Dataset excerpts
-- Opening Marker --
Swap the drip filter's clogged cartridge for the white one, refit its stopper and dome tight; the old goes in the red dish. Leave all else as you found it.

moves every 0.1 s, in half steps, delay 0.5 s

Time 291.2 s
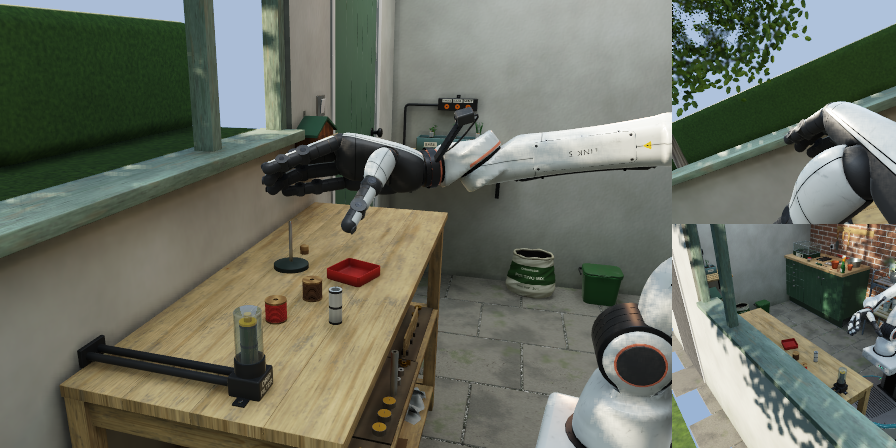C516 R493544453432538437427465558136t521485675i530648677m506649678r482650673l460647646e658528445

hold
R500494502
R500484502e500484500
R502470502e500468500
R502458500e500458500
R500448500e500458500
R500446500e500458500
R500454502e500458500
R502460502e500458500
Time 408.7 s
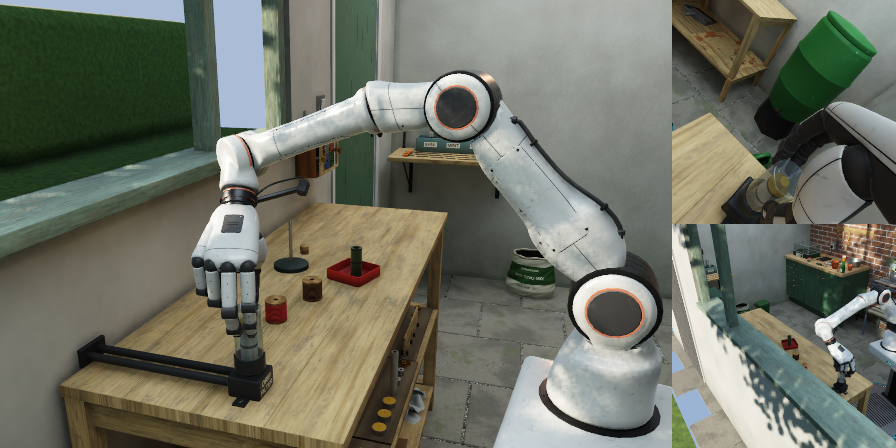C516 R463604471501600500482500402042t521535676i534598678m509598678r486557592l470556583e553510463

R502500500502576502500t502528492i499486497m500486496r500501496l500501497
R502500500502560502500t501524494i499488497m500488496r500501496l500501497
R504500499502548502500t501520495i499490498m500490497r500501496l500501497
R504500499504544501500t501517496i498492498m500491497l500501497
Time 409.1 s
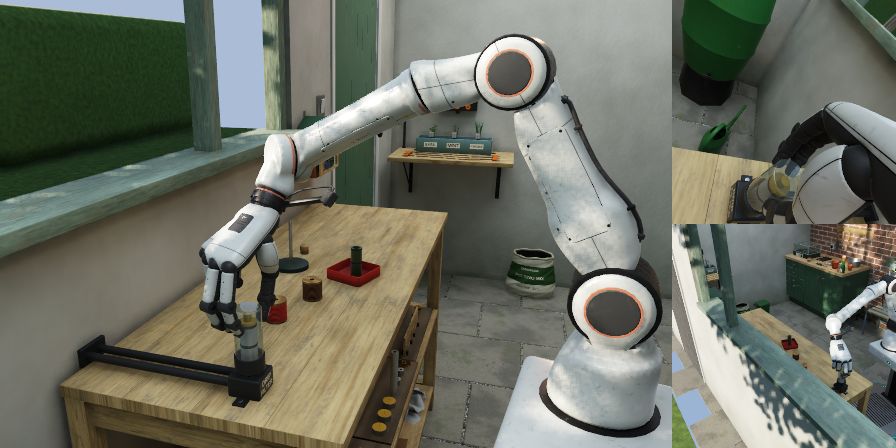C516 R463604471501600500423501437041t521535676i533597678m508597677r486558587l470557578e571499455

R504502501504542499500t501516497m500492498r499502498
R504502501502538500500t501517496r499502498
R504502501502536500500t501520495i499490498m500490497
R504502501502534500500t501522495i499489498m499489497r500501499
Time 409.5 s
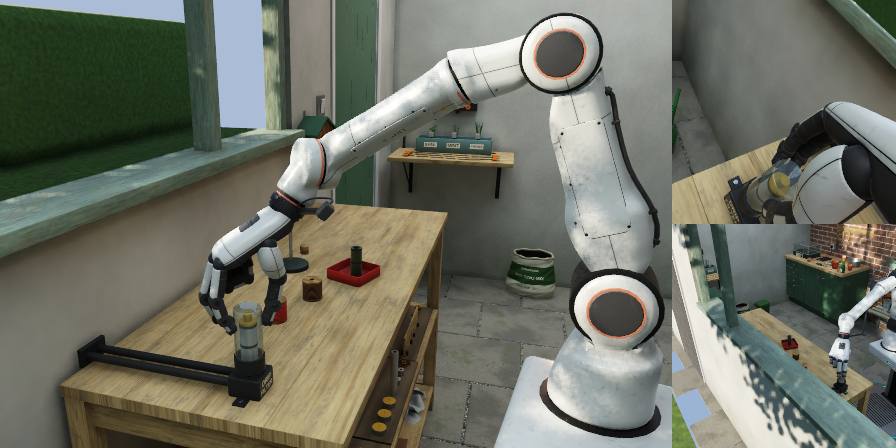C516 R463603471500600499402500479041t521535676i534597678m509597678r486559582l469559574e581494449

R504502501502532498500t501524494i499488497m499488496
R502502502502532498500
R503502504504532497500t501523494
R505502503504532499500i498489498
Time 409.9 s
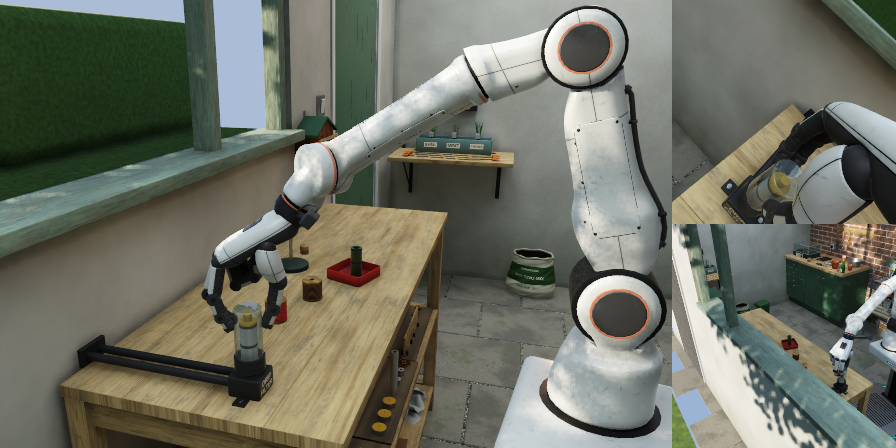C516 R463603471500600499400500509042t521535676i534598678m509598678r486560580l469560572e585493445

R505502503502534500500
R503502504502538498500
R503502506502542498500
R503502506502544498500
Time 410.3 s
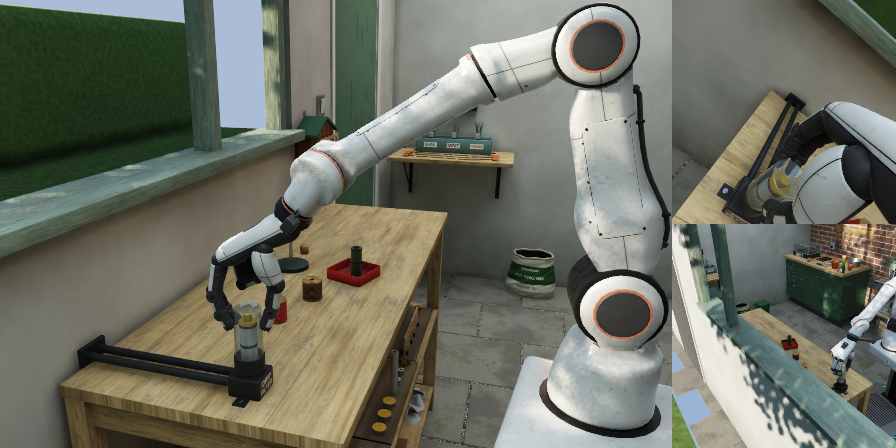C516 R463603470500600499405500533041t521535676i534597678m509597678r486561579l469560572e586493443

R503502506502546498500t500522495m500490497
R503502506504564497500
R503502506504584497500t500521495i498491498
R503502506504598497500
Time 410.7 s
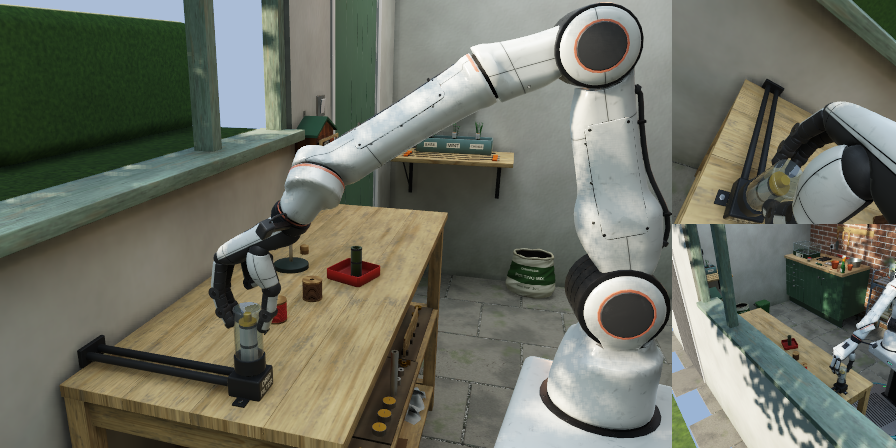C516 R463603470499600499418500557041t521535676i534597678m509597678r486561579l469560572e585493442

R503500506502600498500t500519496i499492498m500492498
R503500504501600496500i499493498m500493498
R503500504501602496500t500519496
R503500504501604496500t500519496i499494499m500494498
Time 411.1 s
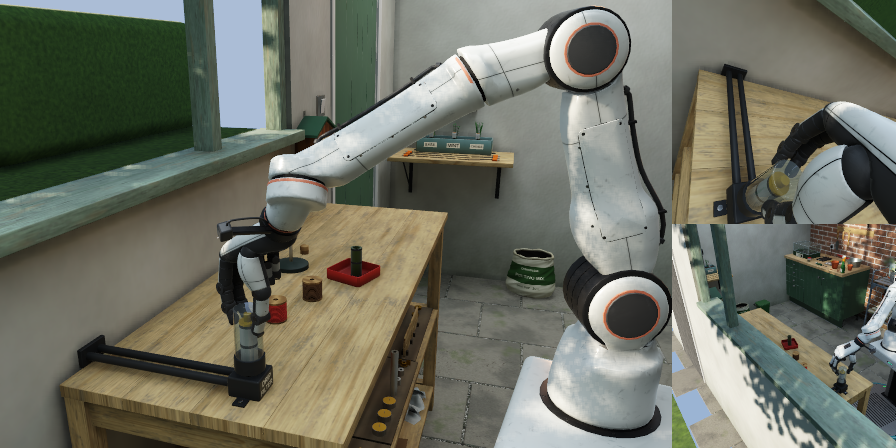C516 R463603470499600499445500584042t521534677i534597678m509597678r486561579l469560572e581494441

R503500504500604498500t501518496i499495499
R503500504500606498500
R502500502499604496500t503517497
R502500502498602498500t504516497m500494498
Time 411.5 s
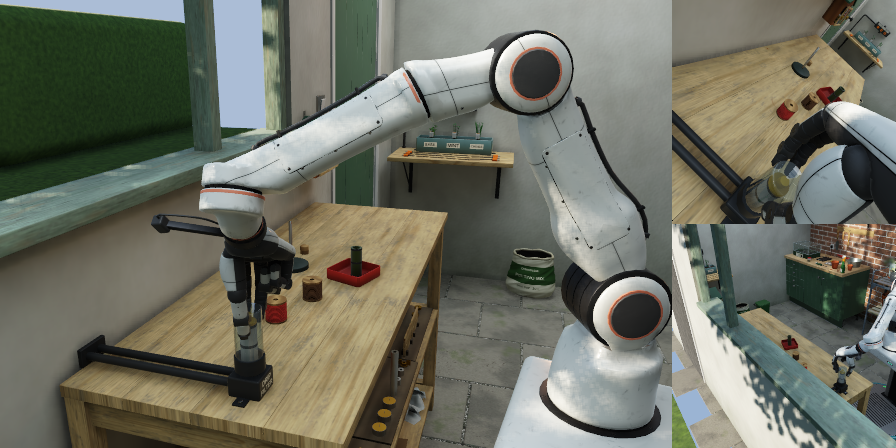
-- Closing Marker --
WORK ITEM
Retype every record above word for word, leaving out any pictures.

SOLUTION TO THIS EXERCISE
Swap the drip filter's clogged cartridge for the white one, refit its stopper and dome tight; the old goes in the red dish. Leave all else as you found it.

moves every 0.1 s, in half steps, delay 0.5 s

Time 291.2 s
C516 R493544453432538437427465558136t521485675i530648677m506649678r482650673l460647646e658528445

hold
R500494502
R500484502e500484500
R502470502e500468500
R502458500e500458500
R500448500e500458500
R500446500e500458500
R500454502e500458500
R502460502e500458500
Time 408.7 s
C516 R463604471501600500482500402042t521535676i534598678m509598678r486557592l470556583e553510463

R502500500502576502500t502528492i499486497m500486496r500501496l500501497
R502500500502560502500t501524494i499488497m500488496r500501496l500501497
R504500499502548502500t501520495i499490498m500490497r500501496l500501497
R504500499504544501500t501517496i498492498m500491497l500501497
Time 409.1 s
C516 R463604471501600500423501437041t521535676i533597678m508597677r486558587l470557578e571499455

R504502501504542499500t501516497m500492498r499502498
R504502501502538500500t501517496r499502498
R504502501502536500500t501520495i499490498m500490497
R504502501502534500500t501522495i499489498m499489497r500501499
Time 409.5 s
C516 R463603471500600499402500479041t521535676i534597678m509597678r486559582l469559574e581494449

R504502501502532498500t501524494i499488497m499488496
R502502502502532498500
R503502504504532497500t501523494
R505502503504532499500i498489498
Time 409.9 s
C516 R463603471500600499400500509042t521535676i534598678m509598678r486560580l469560572e585493445

R505502503502534500500
R503502504502538498500
R503502506502542498500
R503502506502544498500
Time 410.3 s
C516 R463603470500600499405500533041t521535676i534597678m509597678r486561579l469560572e586493443

R503502506502546498500t500522495m500490497
R503502506504564497500
R503502506504584497500t500521495i498491498
R503502506504598497500
Time 410.7 s
C516 R463603470499600499418500557041t521535676i534597678m509597678r486561579l469560572e585493442

R503500506502600498500t500519496i499492498m500492498
R503500504501600496500i499493498m500493498
R503500504501602496500t500519496
R503500504501604496500t500519496i499494499m500494498
Time 411.1 s
C516 R463603470499600499445500584042t521534677i534597678m509597678r486561579l469560572e581494441

R503500504500604498500t501518496i499495499
R503500504500606498500
R502500502499604496500t503517497
R502500502498602498500t504516497m500494498
Time 411.5 s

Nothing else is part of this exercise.